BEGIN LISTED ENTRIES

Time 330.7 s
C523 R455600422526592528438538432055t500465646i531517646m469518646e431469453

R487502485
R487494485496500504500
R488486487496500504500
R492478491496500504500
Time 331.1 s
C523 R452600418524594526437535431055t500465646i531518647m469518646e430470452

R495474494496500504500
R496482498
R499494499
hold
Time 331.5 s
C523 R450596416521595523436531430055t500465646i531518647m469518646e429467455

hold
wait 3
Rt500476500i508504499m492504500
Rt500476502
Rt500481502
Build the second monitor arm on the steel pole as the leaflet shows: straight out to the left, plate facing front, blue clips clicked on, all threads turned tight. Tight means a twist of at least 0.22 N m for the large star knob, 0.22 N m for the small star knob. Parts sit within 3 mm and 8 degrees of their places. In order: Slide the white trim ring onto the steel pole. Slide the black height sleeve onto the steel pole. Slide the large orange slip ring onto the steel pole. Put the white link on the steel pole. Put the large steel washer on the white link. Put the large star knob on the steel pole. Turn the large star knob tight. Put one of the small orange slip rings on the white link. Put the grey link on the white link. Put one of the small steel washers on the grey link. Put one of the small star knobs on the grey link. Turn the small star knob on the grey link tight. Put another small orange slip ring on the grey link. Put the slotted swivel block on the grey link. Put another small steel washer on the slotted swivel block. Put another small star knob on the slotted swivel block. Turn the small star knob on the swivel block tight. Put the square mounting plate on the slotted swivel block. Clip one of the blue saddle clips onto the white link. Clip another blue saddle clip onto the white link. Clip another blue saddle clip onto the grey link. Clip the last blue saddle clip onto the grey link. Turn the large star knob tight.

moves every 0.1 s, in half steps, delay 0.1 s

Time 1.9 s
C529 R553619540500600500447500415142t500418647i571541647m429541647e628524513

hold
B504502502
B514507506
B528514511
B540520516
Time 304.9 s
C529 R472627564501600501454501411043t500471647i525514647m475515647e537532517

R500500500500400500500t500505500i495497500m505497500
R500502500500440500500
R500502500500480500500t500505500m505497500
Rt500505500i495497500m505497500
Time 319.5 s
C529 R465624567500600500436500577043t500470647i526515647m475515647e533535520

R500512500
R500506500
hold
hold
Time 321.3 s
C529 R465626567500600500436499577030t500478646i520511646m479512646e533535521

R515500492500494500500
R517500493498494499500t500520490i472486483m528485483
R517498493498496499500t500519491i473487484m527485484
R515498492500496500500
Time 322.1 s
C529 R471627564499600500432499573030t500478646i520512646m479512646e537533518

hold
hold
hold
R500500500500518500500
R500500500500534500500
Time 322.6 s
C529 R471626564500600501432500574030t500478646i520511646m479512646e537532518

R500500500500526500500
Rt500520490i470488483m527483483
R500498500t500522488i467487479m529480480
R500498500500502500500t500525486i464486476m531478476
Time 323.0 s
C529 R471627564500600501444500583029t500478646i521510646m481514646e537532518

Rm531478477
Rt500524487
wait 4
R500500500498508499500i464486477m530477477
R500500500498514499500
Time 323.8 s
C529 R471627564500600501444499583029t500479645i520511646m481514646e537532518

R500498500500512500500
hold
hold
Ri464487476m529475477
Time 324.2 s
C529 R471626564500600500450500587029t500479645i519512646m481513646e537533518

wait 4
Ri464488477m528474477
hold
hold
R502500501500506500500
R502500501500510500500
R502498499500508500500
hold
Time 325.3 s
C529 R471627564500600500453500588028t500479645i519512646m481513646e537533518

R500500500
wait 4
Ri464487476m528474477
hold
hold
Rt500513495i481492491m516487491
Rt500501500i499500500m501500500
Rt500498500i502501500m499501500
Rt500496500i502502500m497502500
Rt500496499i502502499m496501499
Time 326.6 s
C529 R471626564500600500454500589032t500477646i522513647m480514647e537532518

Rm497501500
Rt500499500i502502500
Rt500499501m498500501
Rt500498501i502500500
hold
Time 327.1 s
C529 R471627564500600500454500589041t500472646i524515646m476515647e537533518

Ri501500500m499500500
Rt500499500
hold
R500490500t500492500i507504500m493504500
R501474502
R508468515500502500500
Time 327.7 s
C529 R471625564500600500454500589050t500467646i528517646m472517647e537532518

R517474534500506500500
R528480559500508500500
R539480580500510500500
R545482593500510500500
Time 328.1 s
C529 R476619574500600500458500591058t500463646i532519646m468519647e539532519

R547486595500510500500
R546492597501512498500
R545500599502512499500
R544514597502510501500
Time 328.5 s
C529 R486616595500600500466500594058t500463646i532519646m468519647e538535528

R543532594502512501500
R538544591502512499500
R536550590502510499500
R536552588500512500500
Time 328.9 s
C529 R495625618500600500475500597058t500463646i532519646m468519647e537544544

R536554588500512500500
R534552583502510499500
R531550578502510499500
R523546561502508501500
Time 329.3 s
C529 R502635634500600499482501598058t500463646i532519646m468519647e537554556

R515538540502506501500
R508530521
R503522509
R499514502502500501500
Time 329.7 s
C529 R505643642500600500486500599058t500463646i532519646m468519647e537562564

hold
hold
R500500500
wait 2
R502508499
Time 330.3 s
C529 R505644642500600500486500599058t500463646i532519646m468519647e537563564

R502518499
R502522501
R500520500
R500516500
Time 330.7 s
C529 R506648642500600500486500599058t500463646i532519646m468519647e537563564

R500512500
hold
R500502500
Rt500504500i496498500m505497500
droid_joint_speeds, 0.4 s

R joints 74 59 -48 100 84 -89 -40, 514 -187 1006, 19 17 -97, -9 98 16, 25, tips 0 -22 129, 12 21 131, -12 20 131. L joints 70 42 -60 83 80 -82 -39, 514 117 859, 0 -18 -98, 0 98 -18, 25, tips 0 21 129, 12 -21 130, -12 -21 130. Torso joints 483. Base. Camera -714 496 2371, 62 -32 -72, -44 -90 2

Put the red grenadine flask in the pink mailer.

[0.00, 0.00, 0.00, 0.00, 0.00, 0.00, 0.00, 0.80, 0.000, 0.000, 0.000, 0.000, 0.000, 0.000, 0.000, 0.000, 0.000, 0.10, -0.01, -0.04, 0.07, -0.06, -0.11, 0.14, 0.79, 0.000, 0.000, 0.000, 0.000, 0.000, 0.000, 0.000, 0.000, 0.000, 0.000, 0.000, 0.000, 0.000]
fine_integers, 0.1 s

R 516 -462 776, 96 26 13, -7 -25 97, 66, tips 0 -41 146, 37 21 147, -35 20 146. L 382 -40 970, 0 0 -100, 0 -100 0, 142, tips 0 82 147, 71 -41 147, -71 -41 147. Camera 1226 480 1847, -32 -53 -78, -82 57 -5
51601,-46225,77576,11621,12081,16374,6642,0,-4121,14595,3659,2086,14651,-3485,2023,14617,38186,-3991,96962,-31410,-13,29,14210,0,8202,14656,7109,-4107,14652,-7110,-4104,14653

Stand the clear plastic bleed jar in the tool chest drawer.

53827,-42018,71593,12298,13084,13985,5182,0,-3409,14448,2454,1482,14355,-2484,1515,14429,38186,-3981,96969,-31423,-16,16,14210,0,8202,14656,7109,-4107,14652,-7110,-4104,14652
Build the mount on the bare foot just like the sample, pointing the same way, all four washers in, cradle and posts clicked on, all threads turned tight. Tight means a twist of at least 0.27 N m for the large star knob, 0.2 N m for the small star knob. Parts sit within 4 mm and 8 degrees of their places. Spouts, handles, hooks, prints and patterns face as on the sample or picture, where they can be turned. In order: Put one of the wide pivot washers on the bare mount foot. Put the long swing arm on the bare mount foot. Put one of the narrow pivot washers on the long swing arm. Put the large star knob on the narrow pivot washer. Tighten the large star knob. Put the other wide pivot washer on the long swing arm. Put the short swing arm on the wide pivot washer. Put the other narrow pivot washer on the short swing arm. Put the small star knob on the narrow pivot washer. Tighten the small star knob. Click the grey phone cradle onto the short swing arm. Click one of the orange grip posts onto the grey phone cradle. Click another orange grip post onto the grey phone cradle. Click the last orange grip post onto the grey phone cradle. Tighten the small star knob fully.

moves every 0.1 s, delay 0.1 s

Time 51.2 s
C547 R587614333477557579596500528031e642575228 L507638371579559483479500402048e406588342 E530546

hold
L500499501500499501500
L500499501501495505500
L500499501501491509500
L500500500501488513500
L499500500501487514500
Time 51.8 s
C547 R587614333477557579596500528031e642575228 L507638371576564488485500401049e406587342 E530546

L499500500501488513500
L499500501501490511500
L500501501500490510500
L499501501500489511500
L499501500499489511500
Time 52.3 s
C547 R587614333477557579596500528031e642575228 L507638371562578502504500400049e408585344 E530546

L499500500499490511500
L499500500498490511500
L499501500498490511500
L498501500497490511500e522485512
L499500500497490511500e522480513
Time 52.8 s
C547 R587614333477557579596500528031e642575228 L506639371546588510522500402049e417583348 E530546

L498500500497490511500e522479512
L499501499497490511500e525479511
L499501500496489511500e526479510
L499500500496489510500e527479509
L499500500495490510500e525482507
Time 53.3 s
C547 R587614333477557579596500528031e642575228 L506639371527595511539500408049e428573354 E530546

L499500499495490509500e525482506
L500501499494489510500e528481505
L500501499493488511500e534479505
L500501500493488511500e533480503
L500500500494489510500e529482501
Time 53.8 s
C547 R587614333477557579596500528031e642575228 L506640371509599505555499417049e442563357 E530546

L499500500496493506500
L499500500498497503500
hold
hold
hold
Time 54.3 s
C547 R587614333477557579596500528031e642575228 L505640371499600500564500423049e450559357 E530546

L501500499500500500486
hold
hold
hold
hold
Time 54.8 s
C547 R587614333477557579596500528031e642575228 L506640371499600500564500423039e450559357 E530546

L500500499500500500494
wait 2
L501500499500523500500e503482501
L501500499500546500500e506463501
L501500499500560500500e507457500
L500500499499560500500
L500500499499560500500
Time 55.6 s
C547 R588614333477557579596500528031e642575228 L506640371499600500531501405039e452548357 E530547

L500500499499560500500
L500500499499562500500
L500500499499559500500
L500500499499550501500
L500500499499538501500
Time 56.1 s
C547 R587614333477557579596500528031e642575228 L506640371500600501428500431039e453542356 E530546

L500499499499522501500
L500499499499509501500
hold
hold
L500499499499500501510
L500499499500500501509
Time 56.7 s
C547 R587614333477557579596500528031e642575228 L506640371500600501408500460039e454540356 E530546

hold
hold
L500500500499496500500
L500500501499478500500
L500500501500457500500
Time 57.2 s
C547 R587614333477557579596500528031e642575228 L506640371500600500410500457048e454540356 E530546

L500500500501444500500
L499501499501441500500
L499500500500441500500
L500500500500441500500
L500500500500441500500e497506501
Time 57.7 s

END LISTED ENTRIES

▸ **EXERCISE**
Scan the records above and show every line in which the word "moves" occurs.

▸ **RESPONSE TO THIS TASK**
moves every 0.1 s, in half steps, delay 0.1 s
moves every 0.1 s, delay 0.1 s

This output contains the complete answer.